Registered: 10/21/08
Posts: 218
Loc: Juneau
Again, thank you to all who have replied to this.

Aden, thanks for the input.
When you say the only difference between sex and rape is consent. I would agree with that but I am also conflicted about that on a personal level.

Sure, I voluntarily go over there and put myself into these situations. I consent to getting into a scene with this person, but once I'm there and things start to roll there is no more consent and it sure as hell feels like rape to me. As sick as this may sound and as messed up as I am about it, that's what thrills me about it. I truly hate myself for feeling that way but I can't deny that I have these feelings.

Do I blame him for all this? Well, yeah when I was 15 years old and he, a guy much older than me took advantage of my bad and vulnerable situation, yes that was wrong. But now that I'm older and can make my own decisions and take responsibility for my own actions, no I don't blame him. After all, if I don't respect myself why should he?

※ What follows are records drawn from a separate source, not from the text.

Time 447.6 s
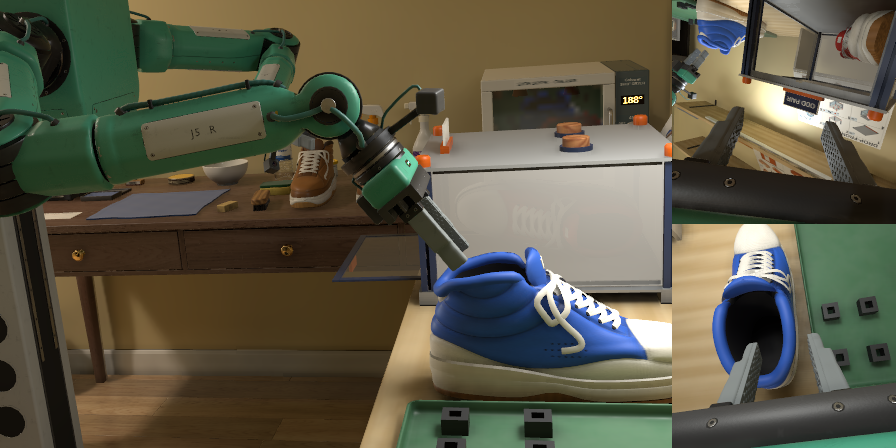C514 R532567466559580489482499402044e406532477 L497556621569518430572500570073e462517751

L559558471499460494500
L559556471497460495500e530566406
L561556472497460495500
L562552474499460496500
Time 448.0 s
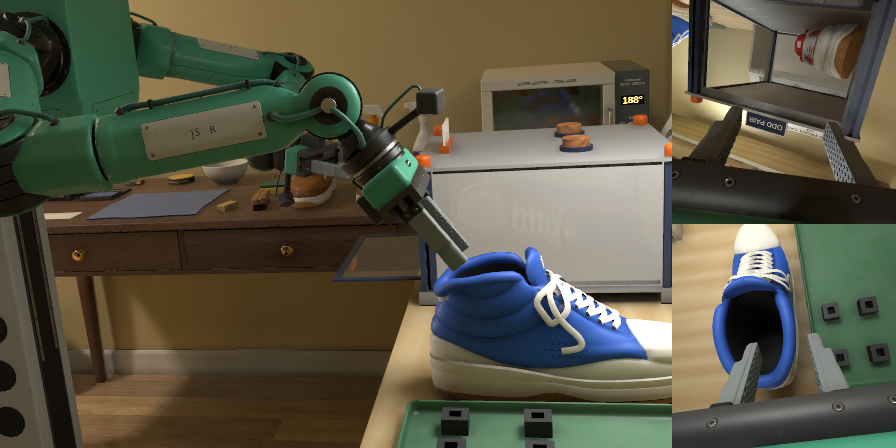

And continuing to be honest with myself, you know the whole thing about the BDSM lifestyle is that it's about trust and safety and consent and safe-words and all of that.

Somehow I took this so far with him that none of that applies any longer. Once I'm in the position where I'm powerless, I am truly powerless. It doesn't matter what I say, what I do, what condition I am in mentally or physically, he only stops when he's ready too and when he's done, I'm gone, tossed out like yesterdays garbage. Sometimes that feels good to me and hours later I'm always full of suffocating regret.

Well I've laid it all out on the table now and I'm pretty ashamed of myself. I'm burning with embarrassment but as I said above, I have to be honest with myself if I want to get through all this. So I'll take my medicine as bitter as it might be. No sugar coating please!

This isn't all that I am but it's a big part of who I am. I don't know if I can accept that.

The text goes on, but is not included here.